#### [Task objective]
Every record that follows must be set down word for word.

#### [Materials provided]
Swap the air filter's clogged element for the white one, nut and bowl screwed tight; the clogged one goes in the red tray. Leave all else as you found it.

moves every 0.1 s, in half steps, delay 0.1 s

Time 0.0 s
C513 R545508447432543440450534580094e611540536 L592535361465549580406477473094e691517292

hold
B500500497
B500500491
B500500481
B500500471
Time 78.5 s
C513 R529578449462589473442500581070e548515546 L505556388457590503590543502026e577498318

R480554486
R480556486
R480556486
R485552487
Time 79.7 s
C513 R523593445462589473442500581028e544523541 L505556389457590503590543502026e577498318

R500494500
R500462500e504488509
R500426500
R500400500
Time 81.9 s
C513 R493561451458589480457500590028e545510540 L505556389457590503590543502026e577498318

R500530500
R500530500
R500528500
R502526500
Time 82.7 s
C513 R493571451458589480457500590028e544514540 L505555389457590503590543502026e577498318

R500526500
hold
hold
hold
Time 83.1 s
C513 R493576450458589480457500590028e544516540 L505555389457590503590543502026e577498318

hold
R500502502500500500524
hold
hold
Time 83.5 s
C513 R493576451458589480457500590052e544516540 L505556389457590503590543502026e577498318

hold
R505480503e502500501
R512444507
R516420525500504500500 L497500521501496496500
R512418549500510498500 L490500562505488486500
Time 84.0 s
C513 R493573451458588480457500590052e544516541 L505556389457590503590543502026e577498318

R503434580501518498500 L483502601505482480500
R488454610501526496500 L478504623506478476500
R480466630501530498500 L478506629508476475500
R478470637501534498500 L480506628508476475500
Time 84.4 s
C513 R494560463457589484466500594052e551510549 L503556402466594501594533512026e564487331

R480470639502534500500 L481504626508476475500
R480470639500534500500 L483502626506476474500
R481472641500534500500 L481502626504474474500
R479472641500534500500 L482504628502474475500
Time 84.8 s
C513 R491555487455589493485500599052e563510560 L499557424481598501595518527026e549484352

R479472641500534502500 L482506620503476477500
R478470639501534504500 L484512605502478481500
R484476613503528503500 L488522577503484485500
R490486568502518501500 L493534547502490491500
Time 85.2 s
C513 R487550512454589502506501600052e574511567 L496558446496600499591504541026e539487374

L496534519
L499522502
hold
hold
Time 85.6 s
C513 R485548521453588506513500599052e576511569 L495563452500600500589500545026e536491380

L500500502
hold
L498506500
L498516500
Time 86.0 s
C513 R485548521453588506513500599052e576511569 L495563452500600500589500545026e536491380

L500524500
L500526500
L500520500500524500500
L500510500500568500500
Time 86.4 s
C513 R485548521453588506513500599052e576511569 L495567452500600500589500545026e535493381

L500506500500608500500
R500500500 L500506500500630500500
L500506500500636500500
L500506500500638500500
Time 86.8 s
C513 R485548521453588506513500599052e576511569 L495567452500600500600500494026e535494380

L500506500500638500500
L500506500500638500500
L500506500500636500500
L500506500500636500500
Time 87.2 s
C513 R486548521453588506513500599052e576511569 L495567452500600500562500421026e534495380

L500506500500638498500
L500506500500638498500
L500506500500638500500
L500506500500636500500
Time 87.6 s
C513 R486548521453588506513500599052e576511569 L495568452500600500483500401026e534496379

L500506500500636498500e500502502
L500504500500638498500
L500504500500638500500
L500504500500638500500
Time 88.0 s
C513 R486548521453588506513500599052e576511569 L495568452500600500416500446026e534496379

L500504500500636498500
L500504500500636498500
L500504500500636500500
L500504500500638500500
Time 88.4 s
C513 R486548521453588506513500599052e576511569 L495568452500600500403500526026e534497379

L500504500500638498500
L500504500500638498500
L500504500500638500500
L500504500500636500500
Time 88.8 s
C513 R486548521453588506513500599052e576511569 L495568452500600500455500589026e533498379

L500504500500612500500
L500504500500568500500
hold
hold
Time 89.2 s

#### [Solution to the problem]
Swap the air filter's clogged element for the white one, nut and bowl screwed tight; the clogged one goes in the red tray. Leave all else as you found it.

moves every 0.1 s, in half steps, delay 0.1 s

Time 0.0 s
C513 R545508447432543440450534580094e611540536 L592535361465549580406477473094e691517292

hold
B500500497
B500500491
B500500481
B500500471
Time 78.5 s
C513 R529578449462589473442500581070e548515546 L505556388457590503590543502026e577498318

R480554486
R480556486
R480556486
R485552487
Time 79.7 s
C513 R523593445462589473442500581028e544523541 L505556389457590503590543502026e577498318

R500494500
R500462500e504488509
R500426500
R500400500
Time 81.9 s
C513 R493561451458589480457500590028e545510540 L505556389457590503590543502026e577498318

R500530500
R500530500
R500528500
R502526500
Time 82.7 s
C513 R493571451458589480457500590028e544514540 L505555389457590503590543502026e577498318

R500526500
hold
hold
hold
Time 83.1 s
C513 R493576450458589480457500590028e544516540 L505555389457590503590543502026e577498318

hold
R500502502500500500524
hold
hold
Time 83.5 s
C513 R493576451458589480457500590052e544516540 L505556389457590503590543502026e577498318

hold
R505480503e502500501
R512444507
R516420525500504500500 L497500521501496496500
R512418549500510498500 L490500562505488486500
Time 84.0 s
C513 R493573451458588480457500590052e544516541 L505556389457590503590543502026e577498318

R503434580501518498500 L483502601505482480500
R488454610501526496500 L478504623506478476500
R480466630501530498500 L478506629508476475500
R478470637501534498500 L480506628508476475500
Time 84.4 s
C513 R494560463457589484466500594052e551510549 L503556402466594501594533512026e564487331

R480470639502534500500 L481504626508476475500
R480470639500534500500 L483502626506476474500
R481472641500534500500 L481502626504474474500
R479472641500534500500 L482504628502474475500
Time 84.8 s
C513 R491555487455589493485500599052e563510560 L499557424481598501595518527026e549484352

R479472641500534502500 L482506620503476477500
R478470639501534504500 L484512605502478481500
R484476613503528503500 L488522577503484485500
R490486568502518501500 L493534547502490491500
Time 85.2 s
C513 R487550512454589502506501600052e574511567 L496558446496600499591504541026e539487374

L496534519
L499522502
hold
hold
Time 85.6 s
C513 R485548521453588506513500599052e576511569 L495563452500600500589500545026e536491380

L500500502
hold
L498506500
L498516500
Time 86.0 s
C513 R485548521453588506513500599052e576511569 L495563452500600500589500545026e536491380

L500524500
L500526500
L500520500500524500500
L500510500500568500500
Time 86.4 s
C513 R485548521453588506513500599052e576511569 L495567452500600500589500545026e535493381

L500506500500608500500
R500500500 L500506500500630500500
L500506500500636500500
L500506500500638500500
Time 86.8 s
C513 R485548521453588506513500599052e576511569 L495567452500600500600500494026e535494380

L500506500500638500500
L500506500500638500500
L500506500500636500500
L500506500500636500500
Time 87.2 s
C513 R486548521453588506513500599052e576511569 L495567452500600500562500421026e534495380

L500506500500638498500
L500506500500638498500
L500506500500638500500
L500506500500636500500
Time 87.6 s
C513 R486548521453588506513500599052e576511569 L495568452500600500483500401026e534496379

L500506500500636498500e500502502
L500504500500638498500
L500504500500638500500
L500504500500638500500
Time 88.0 s
C513 R486548521453588506513500599052e576511569 L495568452500600500416500446026e534496379

L500504500500636498500
L500504500500636498500
L500504500500636500500
L500504500500638500500
Time 88.4 s
C513 R486548521453588506513500599052e576511569 L495568452500600500403500526026e534497379

L500504500500638498500
L500504500500638498500
L500504500500638500500
L500504500500636500500
Time 88.8 s
C513 R486548521453588506513500599052e576511569 L495568452500600500455500589026e533498379

L500504500500612500500
L500504500500568500500
hold
hold
Time 89.2 s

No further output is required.